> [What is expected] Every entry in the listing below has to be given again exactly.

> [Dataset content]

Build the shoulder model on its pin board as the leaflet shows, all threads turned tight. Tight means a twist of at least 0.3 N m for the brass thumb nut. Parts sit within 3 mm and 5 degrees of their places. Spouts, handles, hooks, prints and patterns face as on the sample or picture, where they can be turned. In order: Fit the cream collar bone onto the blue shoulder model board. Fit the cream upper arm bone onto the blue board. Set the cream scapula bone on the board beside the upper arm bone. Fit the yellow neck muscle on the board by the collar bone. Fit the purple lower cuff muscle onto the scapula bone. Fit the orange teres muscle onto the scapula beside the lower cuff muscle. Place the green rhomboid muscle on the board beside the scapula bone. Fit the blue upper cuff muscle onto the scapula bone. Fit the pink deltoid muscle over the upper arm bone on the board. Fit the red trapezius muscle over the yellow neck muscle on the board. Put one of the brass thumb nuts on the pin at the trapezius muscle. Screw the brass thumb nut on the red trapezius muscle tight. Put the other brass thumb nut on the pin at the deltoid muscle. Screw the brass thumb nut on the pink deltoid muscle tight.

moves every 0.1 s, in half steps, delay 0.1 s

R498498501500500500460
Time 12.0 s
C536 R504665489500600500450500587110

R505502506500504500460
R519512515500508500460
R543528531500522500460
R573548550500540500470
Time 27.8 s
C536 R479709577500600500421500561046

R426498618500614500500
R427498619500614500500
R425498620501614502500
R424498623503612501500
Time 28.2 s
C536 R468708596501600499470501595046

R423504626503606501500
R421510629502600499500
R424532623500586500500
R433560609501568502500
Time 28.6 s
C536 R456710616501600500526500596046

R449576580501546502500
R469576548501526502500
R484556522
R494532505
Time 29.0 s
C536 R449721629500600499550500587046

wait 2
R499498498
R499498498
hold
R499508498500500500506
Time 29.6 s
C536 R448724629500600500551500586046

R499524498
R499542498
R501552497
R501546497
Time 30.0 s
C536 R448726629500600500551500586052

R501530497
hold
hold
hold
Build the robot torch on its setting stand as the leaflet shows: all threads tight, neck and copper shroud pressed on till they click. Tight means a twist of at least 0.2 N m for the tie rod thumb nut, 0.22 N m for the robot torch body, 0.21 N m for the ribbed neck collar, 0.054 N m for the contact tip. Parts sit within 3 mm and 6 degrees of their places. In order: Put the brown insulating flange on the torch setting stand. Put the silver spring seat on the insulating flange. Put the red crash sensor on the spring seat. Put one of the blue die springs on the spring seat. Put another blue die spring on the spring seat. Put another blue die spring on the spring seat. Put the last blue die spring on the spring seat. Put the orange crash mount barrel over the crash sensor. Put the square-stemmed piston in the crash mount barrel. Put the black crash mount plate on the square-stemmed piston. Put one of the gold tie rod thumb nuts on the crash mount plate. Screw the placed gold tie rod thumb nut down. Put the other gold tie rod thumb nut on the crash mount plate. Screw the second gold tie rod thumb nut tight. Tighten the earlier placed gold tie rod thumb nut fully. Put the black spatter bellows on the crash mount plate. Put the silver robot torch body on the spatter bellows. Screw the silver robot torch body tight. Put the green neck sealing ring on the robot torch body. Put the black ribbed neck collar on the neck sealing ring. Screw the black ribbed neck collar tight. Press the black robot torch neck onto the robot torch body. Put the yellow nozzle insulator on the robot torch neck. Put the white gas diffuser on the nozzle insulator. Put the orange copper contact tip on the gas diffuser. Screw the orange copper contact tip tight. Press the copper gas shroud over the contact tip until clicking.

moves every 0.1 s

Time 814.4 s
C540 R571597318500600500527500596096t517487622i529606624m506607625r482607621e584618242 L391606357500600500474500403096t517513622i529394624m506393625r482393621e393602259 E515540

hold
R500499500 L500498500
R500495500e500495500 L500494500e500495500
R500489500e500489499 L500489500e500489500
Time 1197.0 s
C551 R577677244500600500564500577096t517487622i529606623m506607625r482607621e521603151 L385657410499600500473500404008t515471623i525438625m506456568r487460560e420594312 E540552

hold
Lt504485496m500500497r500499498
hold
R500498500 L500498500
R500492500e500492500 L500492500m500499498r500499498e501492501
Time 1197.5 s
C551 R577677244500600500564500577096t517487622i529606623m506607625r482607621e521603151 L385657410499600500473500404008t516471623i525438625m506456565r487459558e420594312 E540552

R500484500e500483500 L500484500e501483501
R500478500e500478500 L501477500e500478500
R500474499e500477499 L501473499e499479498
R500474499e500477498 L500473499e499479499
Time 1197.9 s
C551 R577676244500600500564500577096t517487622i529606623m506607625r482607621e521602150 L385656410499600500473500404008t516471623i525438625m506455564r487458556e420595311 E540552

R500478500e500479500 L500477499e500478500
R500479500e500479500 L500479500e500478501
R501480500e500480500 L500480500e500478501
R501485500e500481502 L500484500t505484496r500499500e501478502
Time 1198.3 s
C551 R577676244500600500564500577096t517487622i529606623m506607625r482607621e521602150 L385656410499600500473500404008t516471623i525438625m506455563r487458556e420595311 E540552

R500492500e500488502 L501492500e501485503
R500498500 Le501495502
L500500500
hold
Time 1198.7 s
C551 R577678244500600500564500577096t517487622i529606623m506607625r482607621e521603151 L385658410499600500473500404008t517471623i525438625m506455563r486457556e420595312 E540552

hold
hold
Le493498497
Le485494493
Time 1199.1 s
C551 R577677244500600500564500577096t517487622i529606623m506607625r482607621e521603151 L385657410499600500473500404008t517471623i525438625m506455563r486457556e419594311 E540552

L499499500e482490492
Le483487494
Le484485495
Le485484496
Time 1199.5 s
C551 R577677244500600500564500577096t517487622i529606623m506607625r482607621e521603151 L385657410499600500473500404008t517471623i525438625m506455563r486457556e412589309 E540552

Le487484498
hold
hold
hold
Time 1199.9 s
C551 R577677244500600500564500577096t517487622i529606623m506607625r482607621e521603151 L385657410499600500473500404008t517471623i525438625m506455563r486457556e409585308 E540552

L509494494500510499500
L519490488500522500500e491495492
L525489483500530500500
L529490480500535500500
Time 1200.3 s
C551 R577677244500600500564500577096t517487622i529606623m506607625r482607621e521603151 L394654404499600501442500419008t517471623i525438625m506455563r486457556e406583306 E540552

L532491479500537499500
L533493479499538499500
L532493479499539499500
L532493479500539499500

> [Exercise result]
Build the shoulder model on its pin board as the leaflet shows, all threads turned tight. Tight means a twist of at least 0.3 N m for the brass thumb nut. Parts sit within 3 mm and 5 degrees of their places. Spouts, handles, hooks, prints and patterns face as on the sample or picture, where they can be turned. In order: Fit the cream collar bone onto the blue shoulder model board. Fit the cream upper arm bone onto the blue board. Set the cream scapula bone on the board beside the upper arm bone. Fit the yellow neck muscle on the board by the collar bone. Fit the purple lower cuff muscle onto the scapula bone. Fit the orange teres muscle onto the scapula beside the lower cuff muscle. Place the green rhomboid muscle on the board beside the scapula bone. Fit the blue upper cuff muscle onto the scapula bone. Fit the pink deltoid muscle over the upper arm bone on the board. Fit the red trapezius muscle over the yellow neck muscle on the board. Put one of the brass thumb nuts on the pin at the trapezius muscle. Screw the brass thumb nut on the red trapezius muscle tight. Put the other brass thumb nut on the pin at the deltoid muscle. Screw the brass thumb nut on the pink deltoid muscle tight.

moves every 0.1 s, in half steps, delay 0.1 s

R498498501500500500460
Time 12.0 s
C536 R504665489500600500450500587110

R505502506500504500460
R519512515500508500460
R543528531500522500460
R573548550500540500470
Time 27.8 s
C536 R479709577500600500421500561046

R426498618500614500500
R427498619500614500500
R425498620501614502500
R424498623503612501500
Time 28.2 s
C536 R468708596501600499470501595046

R423504626503606501500
R421510629502600499500
R424532623500586500500
R433560609501568502500
Time 28.6 s
C536 R456710616501600500526500596046

R449576580501546502500
R469576548501526502500
R484556522
R494532505
Time 29.0 s
C536 R449721629500600499550500587046

wait 2
R499498498
R499498498
hold
R499508498500500500506
Time 29.6 s
C536 R448724629500600500551500586046

R499524498
R499542498
R501552497
R501546497
Time 30.0 s
C536 R448726629500600500551500586052

R501530497
hold
hold
hold
Build the robot torch on its setting stand as the leaflet shows: all threads tight, neck and copper shroud pressed on till they click. Tight means a twist of at least 0.2 N m for the tie rod thumb nut, 0.22 N m for the robot torch body, 0.21 N m for the ribbed neck collar, 0.054 N m for the contact tip. Parts sit within 3 mm and 6 degrees of their places. In order: Put the brown insulating flange on the torch setting stand. Put the silver spring seat on the insulating flange. Put the red crash sensor on the spring seat. Put one of the blue die springs on the spring seat. Put another blue die spring on the spring seat. Put another blue die spring on the spring seat. Put the last blue die spring on the spring seat. Put the orange crash mount barrel over the crash sensor. Put the square-stemmed piston in the crash mount barrel. Put the black crash mount plate on the square-stemmed piston. Put one of the gold tie rod thumb nuts on the crash mount plate. Screw the placed gold tie rod thumb nut down. Put the other gold tie rod thumb nut on the crash mount plate. Screw the second gold tie rod thumb nut tight. Tighten the earlier placed gold tie rod thumb nut fully. Put the black spatter bellows on the crash mount plate. Put the silver robot torch body on the spatter bellows. Screw the silver robot torch body tight. Put the green neck sealing ring on the robot torch body. Put the black ribbed neck collar on the neck sealing ring. Screw the black ribbed neck collar tight. Press the black robot torch neck onto the robot torch body. Put the yellow nozzle insulator on the robot torch neck. Put the white gas diffuser on the nozzle insulator. Put the orange copper contact tip on the gas diffuser. Screw the orange copper contact tip tight. Press the copper gas shroud over the contact tip until clicking.

moves every 0.1 s

Time 814.4 s
C540 R571597318500600500527500596096t517487622i529606624m506607625r482607621e584618242 L391606357500600500474500403096t517513622i529394624m506393625r482393621e393602259 E515540

hold
R500499500 L500498500
R500495500e500495500 L500494500e500495500
R500489500e500489499 L500489500e500489500
Time 1197.0 s
C551 R577677244500600500564500577096t517487622i529606623m506607625r482607621e521603151 L385657410499600500473500404008t515471623i525438625m506456568r487460560e420594312 E540552

hold
Lt504485496m500500497r500499498
hold
R500498500 L500498500
R500492500e500492500 L500492500m500499498r500499498e501492501
Time 1197.5 s
C551 R577677244500600500564500577096t517487622i529606623m506607625r482607621e521603151 L385657410499600500473500404008t516471623i525438625m506456565r487459558e420594312 E540552

R500484500e500483500 L500484500e501483501
R500478500e500478500 L501477500e500478500
R500474499e500477499 L501473499e499479498
R500474499e500477498 L500473499e499479499
Time 1197.9 s
C551 R577676244500600500564500577096t517487622i529606623m506607625r482607621e521602150 L385656410499600500473500404008t516471623i525438625m506455564r487458556e420595311 E540552

R500478500e500479500 L500477499e500478500
R500479500e500479500 L500479500e500478501
R501480500e500480500 L500480500e500478501
R501485500e500481502 L500484500t505484496r500499500e501478502
Time 1198.3 s
C551 R577676244500600500564500577096t517487622i529606623m506607625r482607621e521602150 L385656410499600500473500404008t516471623i525438625m506455563r487458556e420595311 E540552

R500492500e500488502 L501492500e501485503
R500498500 Le501495502
L500500500
hold
Time 1198.7 s
C551 R577678244500600500564500577096t517487622i529606623m506607625r482607621e521603151 L385658410499600500473500404008t517471623i525438625m506455563r486457556e420595312 E540552

hold
hold
Le493498497
Le485494493
Time 1199.1 s
C551 R577677244500600500564500577096t517487622i529606623m506607625r482607621e521603151 L385657410499600500473500404008t517471623i525438625m506455563r486457556e419594311 E540552

L499499500e482490492
Le483487494
Le484485495
Le485484496
Time 1199.5 s
C551 R577677244500600500564500577096t517487622i529606623m506607625r482607621e521603151 L385657410499600500473500404008t517471623i525438625m506455563r486457556e412589309 E540552

Le487484498
hold
hold
hold
Time 1199.9 s
C551 R577677244500600500564500577096t517487622i529606623m506607625r482607621e521603151 L385657410499600500473500404008t517471623i525438625m506455563r486457556e409585308 E540552

L509494494500510499500
L519490488500522500500e491495492
L525489483500530500500
L529490480500535500500
Time 1200.3 s
C551 R577677244500600500564500577096t517487622i529606623m506607625r482607621e521603151 L394654404499600501442500419008t517471623i525438625m506455563r486457556e406583306 E540552

L532491479500537499500
L533493479499538499500
L532493479499539499500
L532493479500539499500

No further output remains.